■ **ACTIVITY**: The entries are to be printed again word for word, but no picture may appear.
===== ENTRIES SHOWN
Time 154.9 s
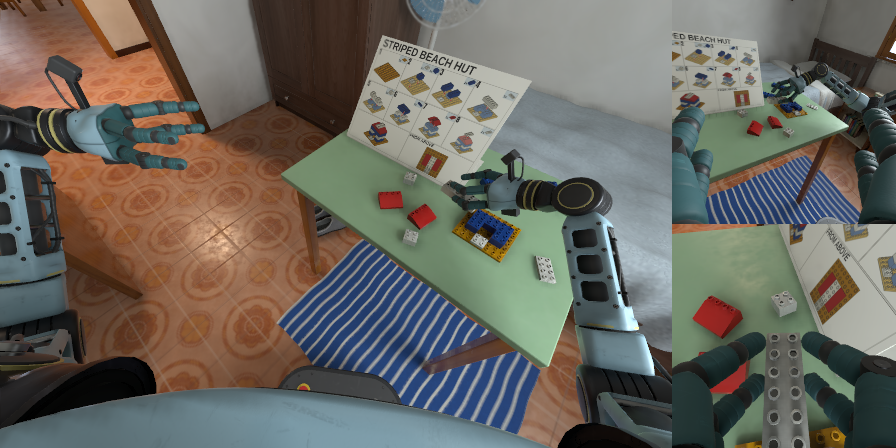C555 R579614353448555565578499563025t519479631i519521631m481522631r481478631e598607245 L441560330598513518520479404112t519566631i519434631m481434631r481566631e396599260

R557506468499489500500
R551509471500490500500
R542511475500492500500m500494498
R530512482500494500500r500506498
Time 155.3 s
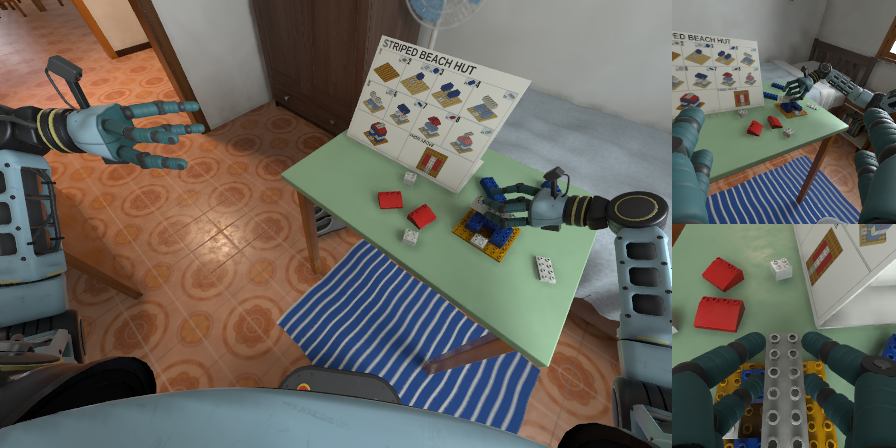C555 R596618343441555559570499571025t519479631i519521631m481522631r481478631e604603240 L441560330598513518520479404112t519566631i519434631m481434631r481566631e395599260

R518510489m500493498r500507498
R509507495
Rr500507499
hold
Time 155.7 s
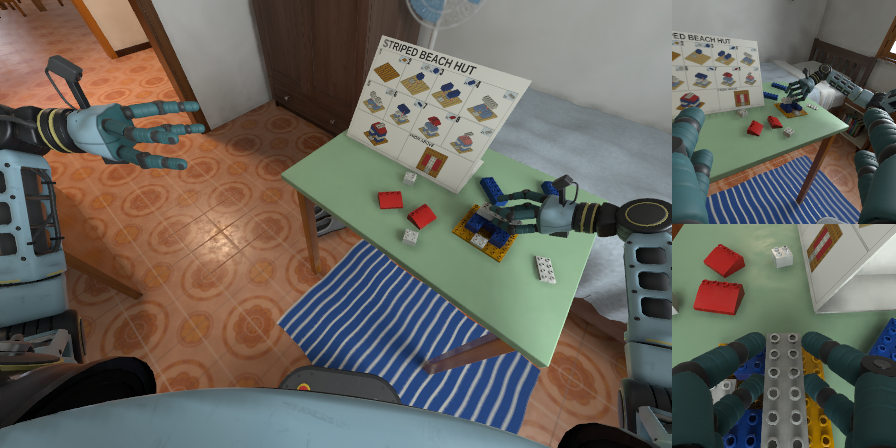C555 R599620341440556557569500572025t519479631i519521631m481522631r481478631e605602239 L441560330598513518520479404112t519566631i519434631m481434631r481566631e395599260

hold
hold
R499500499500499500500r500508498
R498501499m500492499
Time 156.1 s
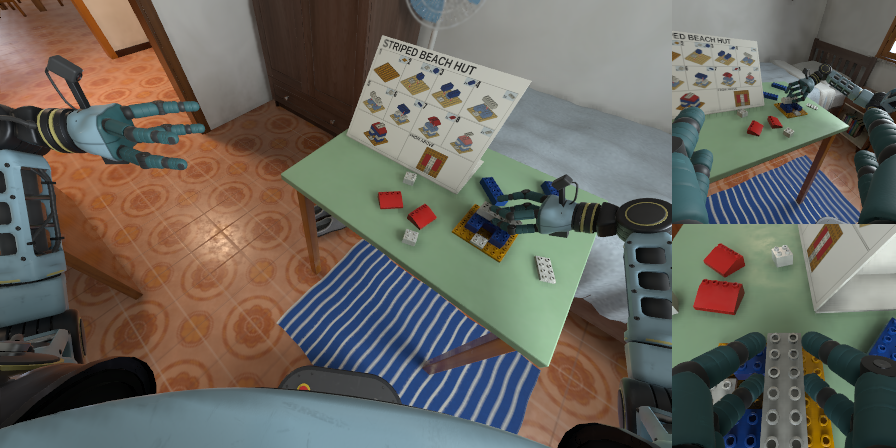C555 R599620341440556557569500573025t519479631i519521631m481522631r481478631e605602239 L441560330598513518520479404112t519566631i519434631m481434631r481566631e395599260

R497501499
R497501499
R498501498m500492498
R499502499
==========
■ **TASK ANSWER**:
Time 154.9 s
C555 R579614353448555565578499563025t519479631i519521631m481522631r481478631e598607245 L441560330598513518520479404112t519566631i519434631m481434631r481566631e396599260

R557506468499489500500
R551509471500490500500
R542511475500492500500m500494498
R530512482500494500500r500506498
Time 155.3 s
C555 R596618343441555559570499571025t519479631i519521631m481522631r481478631e604603240 L441560330598513518520479404112t519566631i519434631m481434631r481566631e395599260

R518510489m500493498r500507498
R509507495
Rr500507499
hold
Time 155.7 s
C555 R599620341440556557569500572025t519479631i519521631m481522631r481478631e605602239 L441560330598513518520479404112t519566631i519434631m481434631r481566631e395599260

hold
hold
R499500499500499500500r500508498
R498501499m500492499
Time 156.1 s
C555 R599620341440556557569500573025t519479631i519521631m481522631r481478631e605602239 L441560330598513518520479404112t519566631i519434631m481434631r481566631e395599260

R497501499
R497501499
R498501498m500492498
R499502499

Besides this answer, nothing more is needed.